Ludovici built the Quinta de Alfarrobeira estate in Benfica, completed in 1727, and in its chapel, he married D. Anna Maria Verney (sister of Luís António Verney) in 1720. From this marriage, seven children were born. In Lisbon, at the top of Calçada da Glória, he built a five-story palace with balcony windows, considered one of the most beautiful in old Lisbon, completed in 1747. Ludovici was also involved in the construction of the Águas Livres Aqueduct, although he opposed the solutions proposed for the Alcântara Valley crossing.

== Honors and recognition ==
Dom João V granted him several honors, including his appointment in 1720 as the Architect of the Works of São Vicente de Fora and the Order of Christ in 1740. By 1718, during the works at Évora Cathedral, Dom João V referred to him as REGIUS ARCHITECTUS - IOANNES FEDERICUS LUDOVISIUS. However, his supreme recognition came in 1750, during the reign of Dom José I, when he was officially named Master Architect of the Kingdom, with the rank, salary, and status of Infantry Brigadier. The decree mentioned his 43 years of service to Dom João V, noting that his designs and models, once executed, reflected the magnificence of the monarch who commissioned them, and that his instruction of the workers had significantly advanced the arts in the kingdom.
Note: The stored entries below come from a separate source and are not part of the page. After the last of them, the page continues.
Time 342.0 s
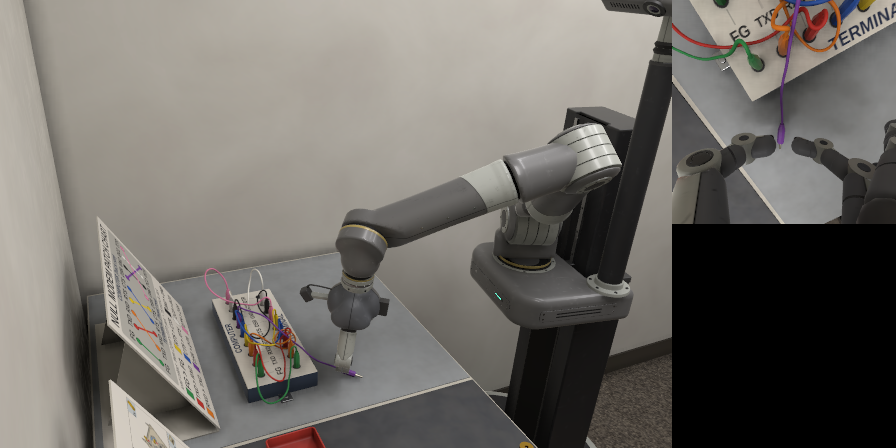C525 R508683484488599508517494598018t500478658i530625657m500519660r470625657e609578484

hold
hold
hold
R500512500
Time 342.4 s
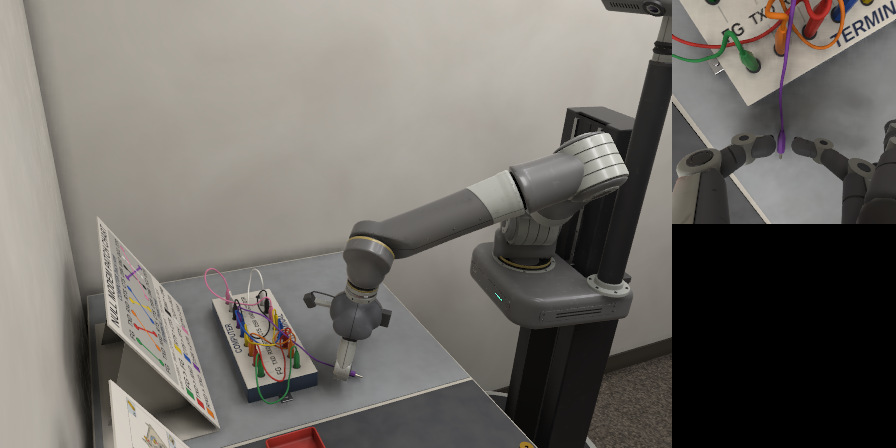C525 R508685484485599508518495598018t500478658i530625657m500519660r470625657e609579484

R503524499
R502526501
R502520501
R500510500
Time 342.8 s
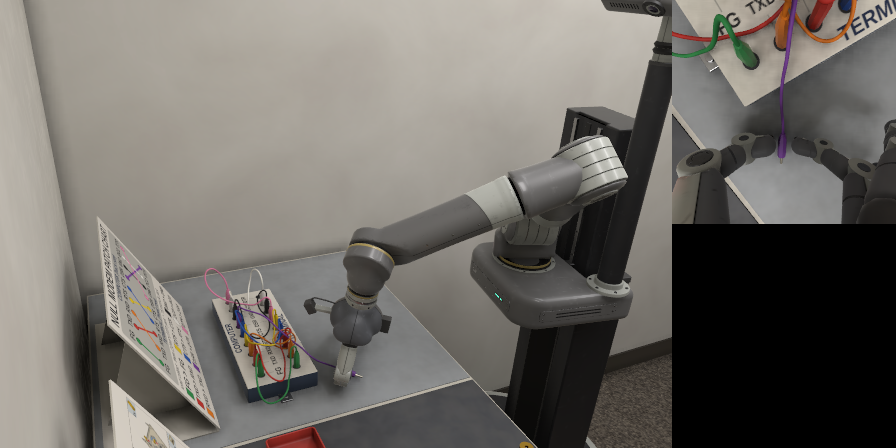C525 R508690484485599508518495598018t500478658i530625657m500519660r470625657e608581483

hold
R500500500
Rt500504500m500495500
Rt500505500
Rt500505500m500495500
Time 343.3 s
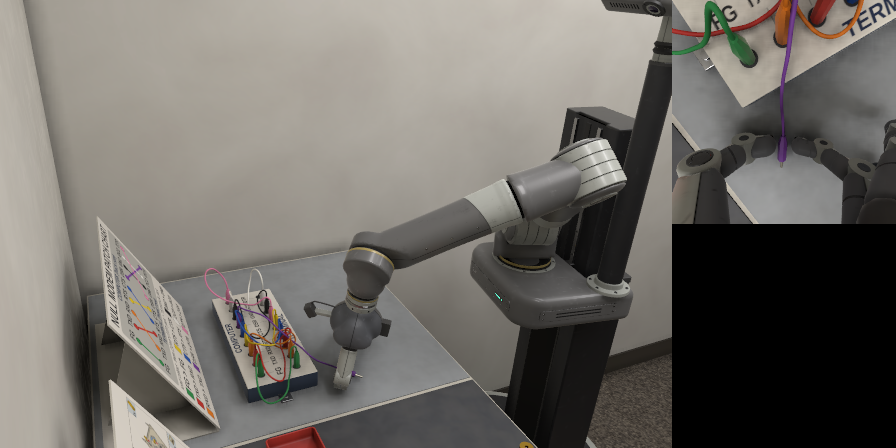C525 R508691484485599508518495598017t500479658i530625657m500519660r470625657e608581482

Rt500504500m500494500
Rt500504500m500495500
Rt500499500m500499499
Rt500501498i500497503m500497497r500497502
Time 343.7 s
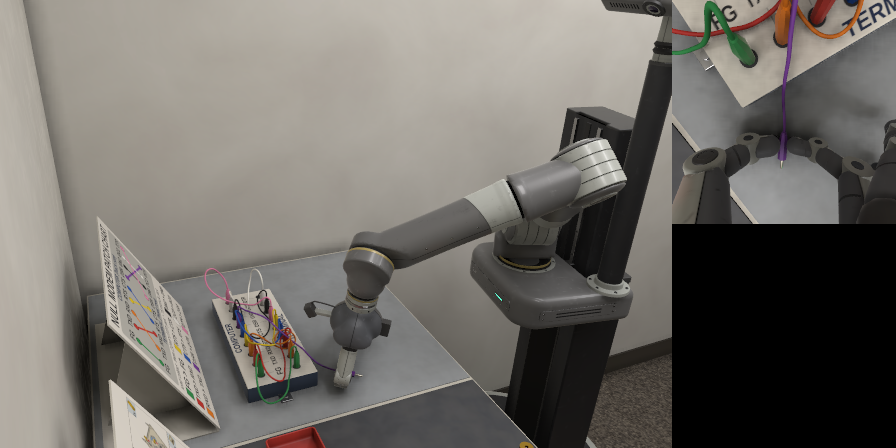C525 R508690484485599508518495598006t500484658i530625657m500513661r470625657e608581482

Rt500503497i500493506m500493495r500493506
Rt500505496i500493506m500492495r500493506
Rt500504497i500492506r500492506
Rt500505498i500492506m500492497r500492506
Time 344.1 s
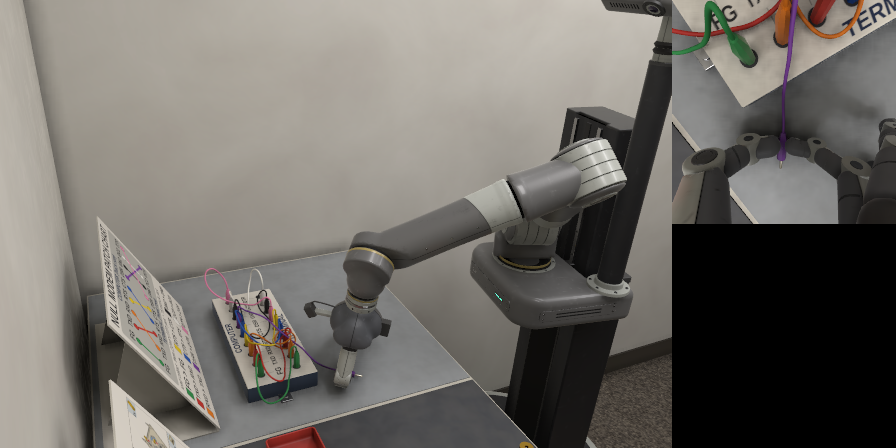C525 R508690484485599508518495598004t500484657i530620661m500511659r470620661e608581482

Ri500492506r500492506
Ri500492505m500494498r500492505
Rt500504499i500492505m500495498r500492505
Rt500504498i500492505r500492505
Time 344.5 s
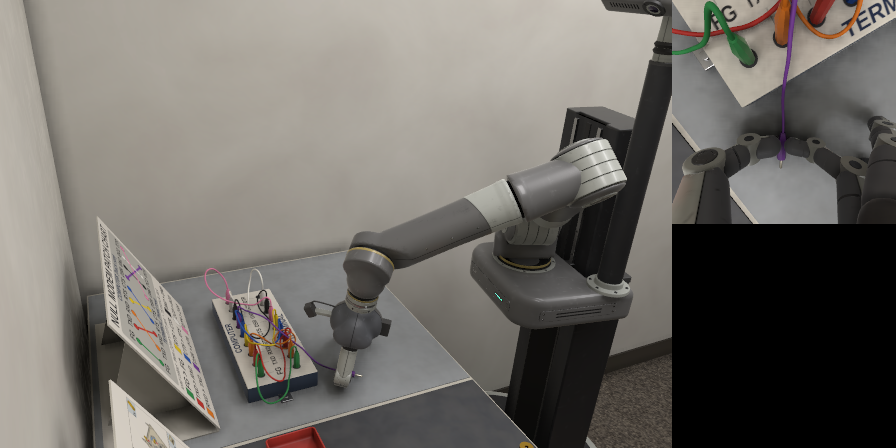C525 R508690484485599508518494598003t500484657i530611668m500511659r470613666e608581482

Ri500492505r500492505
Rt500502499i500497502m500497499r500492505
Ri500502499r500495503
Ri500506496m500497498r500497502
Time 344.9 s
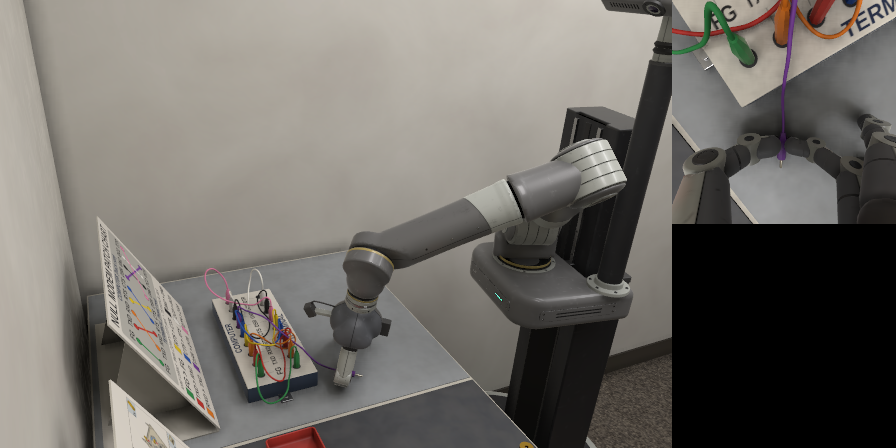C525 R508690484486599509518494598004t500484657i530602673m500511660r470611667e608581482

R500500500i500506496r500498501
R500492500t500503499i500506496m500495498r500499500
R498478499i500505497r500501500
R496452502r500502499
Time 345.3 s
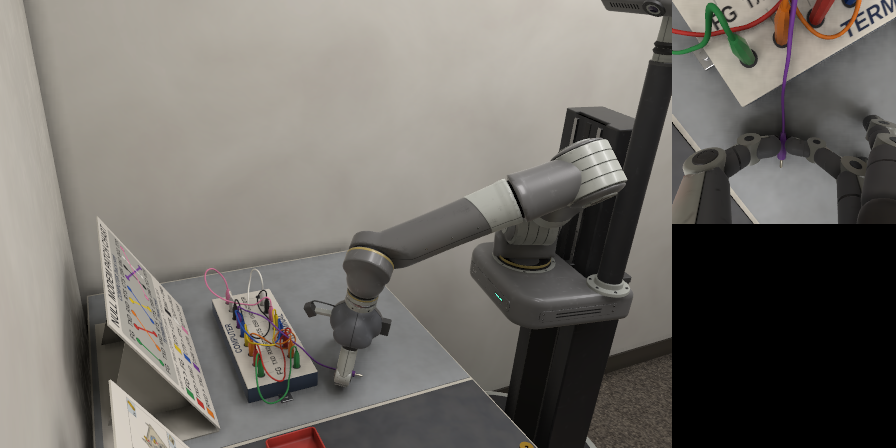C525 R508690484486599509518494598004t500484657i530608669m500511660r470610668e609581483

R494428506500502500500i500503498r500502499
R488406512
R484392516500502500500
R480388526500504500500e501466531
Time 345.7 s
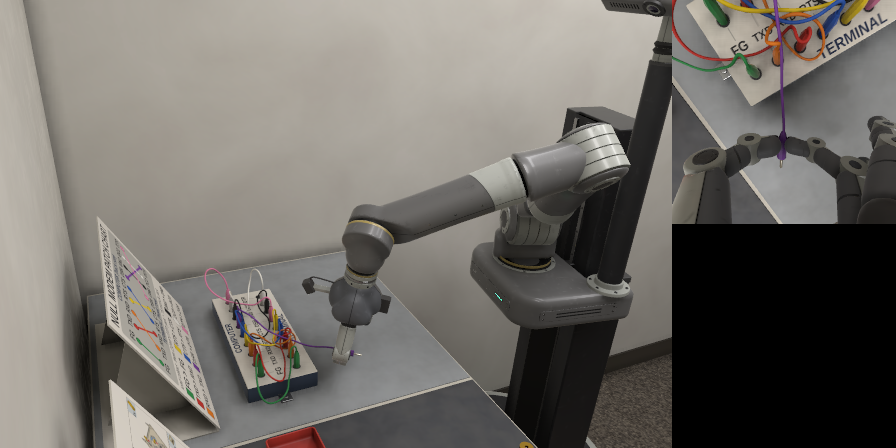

The decree also referenced services rendered both within the kingdom and abroad, implying that his work extended to Colonial Brazil.

== Death ==
As historian Vilhena de Barbosa later emphatically wrote (in "Estudos Históricos e Arqueológicos - Volume II"): "[...] this appointment of the octogenarian artist was not a reward for his services. It had a nobler and higher meaning: it was the disinterested reward given for merit; it was the laurel crown with which a grateful people's crowned representative adorned the illustrious artist at the end of his worldly life. It was, in the end, the light of glory projecting brilliance over an as yet empty grave, while also illuminating the path for new disciples toward the Temple of the Arts."

Covered in prestige and surrounded by great respect, **João Frederico Ludovice** died in Lisbon on January 18, 1752, on Rua Larga de São Roque—where he was then residing—and was buried in the Church of São Roque, as recorded in his death certificate.